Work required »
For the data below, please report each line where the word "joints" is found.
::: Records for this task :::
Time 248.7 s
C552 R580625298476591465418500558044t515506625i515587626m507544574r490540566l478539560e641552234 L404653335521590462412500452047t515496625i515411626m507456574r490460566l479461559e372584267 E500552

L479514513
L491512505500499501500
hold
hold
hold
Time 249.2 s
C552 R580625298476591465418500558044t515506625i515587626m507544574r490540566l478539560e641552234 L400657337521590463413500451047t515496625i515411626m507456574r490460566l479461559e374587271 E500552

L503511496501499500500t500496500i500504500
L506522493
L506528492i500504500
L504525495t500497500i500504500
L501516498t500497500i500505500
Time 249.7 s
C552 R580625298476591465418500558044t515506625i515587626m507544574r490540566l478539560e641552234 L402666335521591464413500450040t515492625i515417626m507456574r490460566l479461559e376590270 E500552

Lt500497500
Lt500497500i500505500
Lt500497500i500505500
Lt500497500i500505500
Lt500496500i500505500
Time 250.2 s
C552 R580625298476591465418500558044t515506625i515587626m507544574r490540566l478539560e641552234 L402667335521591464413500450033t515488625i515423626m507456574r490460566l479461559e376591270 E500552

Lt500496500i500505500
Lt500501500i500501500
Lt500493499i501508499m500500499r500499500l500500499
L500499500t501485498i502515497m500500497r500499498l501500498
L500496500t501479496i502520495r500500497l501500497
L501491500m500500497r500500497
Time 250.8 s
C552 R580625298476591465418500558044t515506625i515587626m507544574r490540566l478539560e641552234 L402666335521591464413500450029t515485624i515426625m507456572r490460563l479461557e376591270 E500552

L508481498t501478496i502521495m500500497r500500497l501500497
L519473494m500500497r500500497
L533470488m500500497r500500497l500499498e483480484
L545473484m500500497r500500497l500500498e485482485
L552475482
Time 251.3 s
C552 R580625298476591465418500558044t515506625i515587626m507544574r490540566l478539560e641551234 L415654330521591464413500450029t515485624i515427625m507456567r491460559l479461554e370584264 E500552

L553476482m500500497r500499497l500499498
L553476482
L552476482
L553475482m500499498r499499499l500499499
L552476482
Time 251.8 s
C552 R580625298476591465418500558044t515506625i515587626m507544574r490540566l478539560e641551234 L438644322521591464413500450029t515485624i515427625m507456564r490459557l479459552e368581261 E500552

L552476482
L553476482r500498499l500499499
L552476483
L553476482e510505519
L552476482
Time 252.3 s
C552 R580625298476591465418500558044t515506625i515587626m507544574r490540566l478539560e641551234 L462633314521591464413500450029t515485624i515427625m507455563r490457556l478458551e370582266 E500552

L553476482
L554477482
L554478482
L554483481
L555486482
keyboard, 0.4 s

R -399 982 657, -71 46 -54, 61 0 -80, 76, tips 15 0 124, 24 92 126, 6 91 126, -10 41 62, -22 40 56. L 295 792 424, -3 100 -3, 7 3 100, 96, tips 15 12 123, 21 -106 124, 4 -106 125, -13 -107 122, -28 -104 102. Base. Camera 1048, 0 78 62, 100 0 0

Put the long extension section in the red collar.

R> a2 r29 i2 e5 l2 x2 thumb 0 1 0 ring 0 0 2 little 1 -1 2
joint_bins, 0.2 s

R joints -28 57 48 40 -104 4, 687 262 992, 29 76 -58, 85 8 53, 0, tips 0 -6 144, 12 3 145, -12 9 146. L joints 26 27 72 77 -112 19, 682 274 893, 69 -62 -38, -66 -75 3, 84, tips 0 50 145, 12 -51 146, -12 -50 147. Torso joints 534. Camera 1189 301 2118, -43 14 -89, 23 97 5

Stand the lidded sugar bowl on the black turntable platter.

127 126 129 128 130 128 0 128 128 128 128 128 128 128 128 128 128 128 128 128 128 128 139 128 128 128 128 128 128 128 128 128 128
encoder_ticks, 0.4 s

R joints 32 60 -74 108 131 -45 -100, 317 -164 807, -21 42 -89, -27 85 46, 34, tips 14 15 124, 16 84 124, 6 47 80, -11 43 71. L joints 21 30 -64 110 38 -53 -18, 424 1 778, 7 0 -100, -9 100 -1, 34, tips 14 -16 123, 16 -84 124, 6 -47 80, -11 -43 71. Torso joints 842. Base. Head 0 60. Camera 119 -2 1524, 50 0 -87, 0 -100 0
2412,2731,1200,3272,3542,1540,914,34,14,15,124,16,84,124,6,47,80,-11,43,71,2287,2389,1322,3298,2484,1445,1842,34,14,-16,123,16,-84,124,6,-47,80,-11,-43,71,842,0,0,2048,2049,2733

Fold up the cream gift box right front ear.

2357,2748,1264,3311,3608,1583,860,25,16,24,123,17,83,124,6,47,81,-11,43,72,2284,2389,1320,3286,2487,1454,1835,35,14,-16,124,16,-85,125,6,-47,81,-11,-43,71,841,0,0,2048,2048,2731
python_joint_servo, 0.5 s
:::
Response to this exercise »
R joints -28 57 48 40 -104 4, 687 262 992, 29 76 -58, 85 8 53, 0, tips 0 -6 144, 12 3 145, -12 9 146. L joints 26 27 72 77 -112 19, 682 274 893, 69 -62 -38, -66 -75 3, 84, tips 0 50 145, 12 -51 146, -12 -50 147. Torso joints 534. Camera 1189 301 2118, -43 14 -89, 23 97 5
R joints 32 60 -74 108 131 -45 -100, 317 -164 807, -21 42 -89, -27 85 46, 34, tips 14 15 124, 16 84 124, 6 47 80, -11 43 71. L joints 21 30 -64 110 38 -53 -18, 424 1 778, 7 0 -100, -9 100 -1, 34, tips 14 -16 123, 16 -84 124, 6 -47 80, -11 -43 71. Torso joints 842. Base. Head 0 60. Camera 119 -2 1524, 50 0 -87, 0 -100 0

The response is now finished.